The late, and much missed Edward Stott, in his unforgettable lecture “French Thirteenth-century Cathedral Architecture and Egoism”, delivered to a select audience far from the madding crowd in the calm oasis of an old farmhouse in rural Normandy, illustrated an old theme- how a noble human impulse can so quickly become distorted. In this instance, to erect a great church, not to the glory of our Creator, but to build a higher cathedral than the one which, somehow or other, those nobodies in that dull town down the road from us managed to put up… an impulse culminating in the collapse of the nave of Beauvais Cathdral. Am I prejudiced because I happen to share the opinion of the lecturer? Perish the thought..
And what, you may wonder, has this to do with Harry Potter, whom no visitor, casual or other, can forget on entering the portals of Kings Cross? We shall see- as the blind man is reputed to have said.

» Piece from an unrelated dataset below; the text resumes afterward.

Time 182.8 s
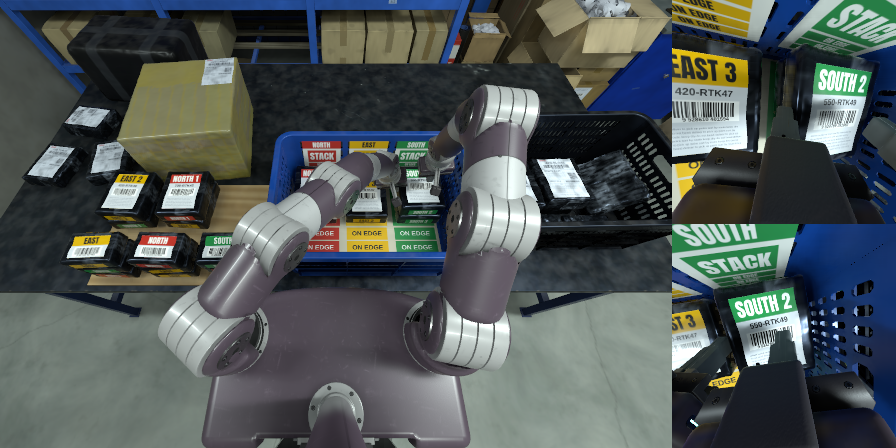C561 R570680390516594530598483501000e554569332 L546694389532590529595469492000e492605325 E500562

The point is (it is now being gently approached) that if a church was built later than the thirteenth century, it will rarely be of interest to the discerning eye (though there are a few exceptions, such as the late Gothic nave added to Karl the Great’s octagonal 800AD Cathedral at Aachen, and the “lantern” at Ely). So when Harry Potter and his son Albus Severus climbed the little hill at the side of the Cathedral square in Erfurt, prominently on the top of which are two churches side by side, dominating the market in the square below, Harry- unfortunately unable to attend Ed’s lecture, but apprised of its contents- was at first more interested in the view back down to the market in full swing than in the buildings. Did he know. or was it by chance? Does chance exist? Or was it synchronicity, that he happened to glance and see to whom the large church next to the Cathedral was dedicated….. St. Severus?

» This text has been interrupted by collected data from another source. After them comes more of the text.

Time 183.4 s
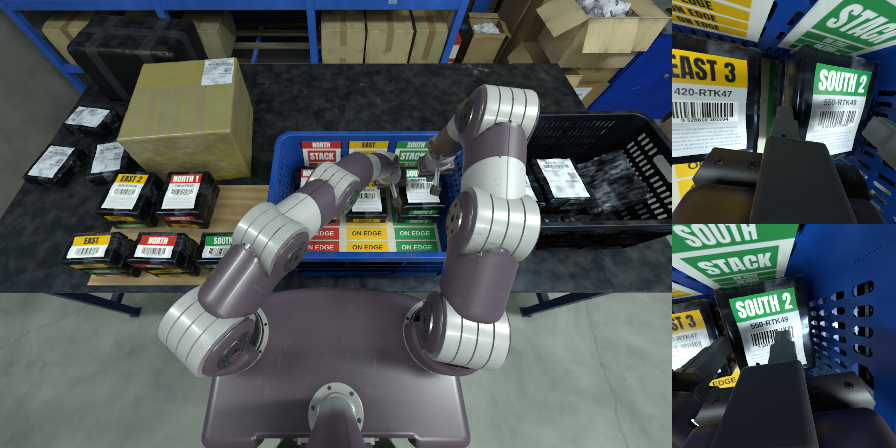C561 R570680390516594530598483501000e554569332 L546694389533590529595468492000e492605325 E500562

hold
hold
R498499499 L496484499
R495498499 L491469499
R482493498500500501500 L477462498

Severus, Harry told his son, was born in a poor family in Ravenna in 250AD, uneducated, and became a weaver. In 283 the Bishop of Ravenna died, and there was great excitement and expectation, because Ravenna had an extraordinary tradition- a white dove would descend onto the head of the man chosen by God to be the next Bishop. Severus somehow wanted to attend, and though mocked by his wife, went to the gathering of the church dignatories, hiding behind a door. And Lo, a white dove descended on the head of Severus. He tried to shoo it away, but it returned a second, and then a third time. Acclaimed as Bishop, he astonished the congregation even more by delivering a wonderful sermon. He shielded his flock as best he could from the persecutions of the Emperor Diocletian until, in 313, the Empire became Christian. In 341 he attended a Synod at Serdica concerning differing views about the nature of Christ. After holding a last mass, he descended into the family vault and died in 381, aged 98. The Archbishop of Mainz brought his earthly remains to Erfurt in 838.
Albus Severus did not listen very well, though he liked the bit about the white dove; then they went into the church, and saw the tomb.

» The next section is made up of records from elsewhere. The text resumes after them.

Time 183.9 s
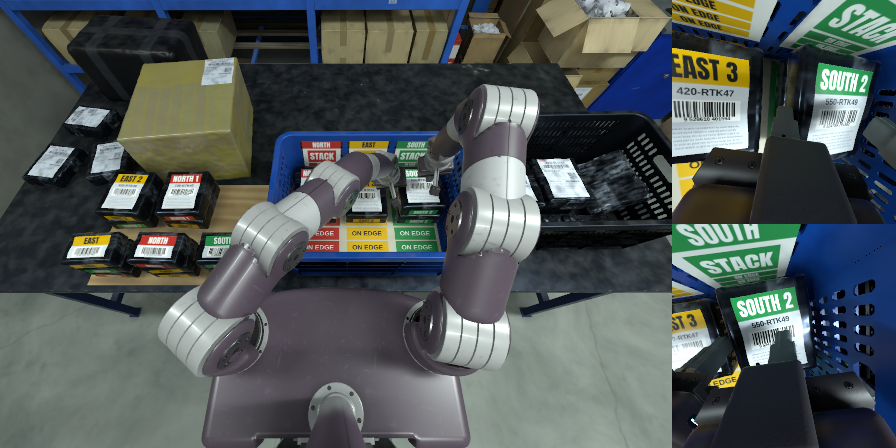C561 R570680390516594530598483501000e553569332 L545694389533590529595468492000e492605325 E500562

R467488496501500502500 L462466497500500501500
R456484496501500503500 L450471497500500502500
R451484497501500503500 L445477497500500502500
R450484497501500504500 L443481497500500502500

“But you know, Albus, I think this St Severus was really too good. Severus Snape was very, very brave, and loyal, but all the same….” “ You can’t be good all the time, can you?” said Albus, unwittingly echoing what the owner of the Normandy farmhouse where Ed gave his lecture, had said when just five years old. Yes, who can be good all the time?
Was the half-blood Prince perhaps christened after another St Severus, born in 465, who studied in Alexandria, and became Patriarch of Antioch? At that time, arguments were continuing to rage (alas. it is the appropriate word) everywhere in the church regarding the exact nature of Christ. Did he have two natures, or one? Was he human, or divine? A church Council at Chalcedon (451 AD) had tried to define it once and for all, but its formulation was not accepted by everyone. This St Severus and others in what are now known as the “Oriental Orthodox” churches, rejected Chalcedon and were subject to imperial persecution, often the result of political Church intrigues. In 518 he was exiled and took refuge in Egypt. Later he was able to return, but at a Synod held in Constantinople in 538, he was condemned as a heretic and anathematised. With the help of the Empress Theodora he managed to escape, and ended his life as an exile in Egypt. He had remained faithful to his understanding that Christ had two natures, but that in Him, the two natures were united.
It seemd odd to Harry that both these saints could not help but be involved in bitter conflicts in the church, and it seemed more appropriate to him that Severus Snape was named after the supposedly heretical St Severus, rather than the so-saintly one from Ravenna, or a whole of host of others (Saints Severus of Avranches, or Barcelona, or Gaul, or Naples, or Reims…. ) But how on earth did the parents of the half-blood Prince come by the name?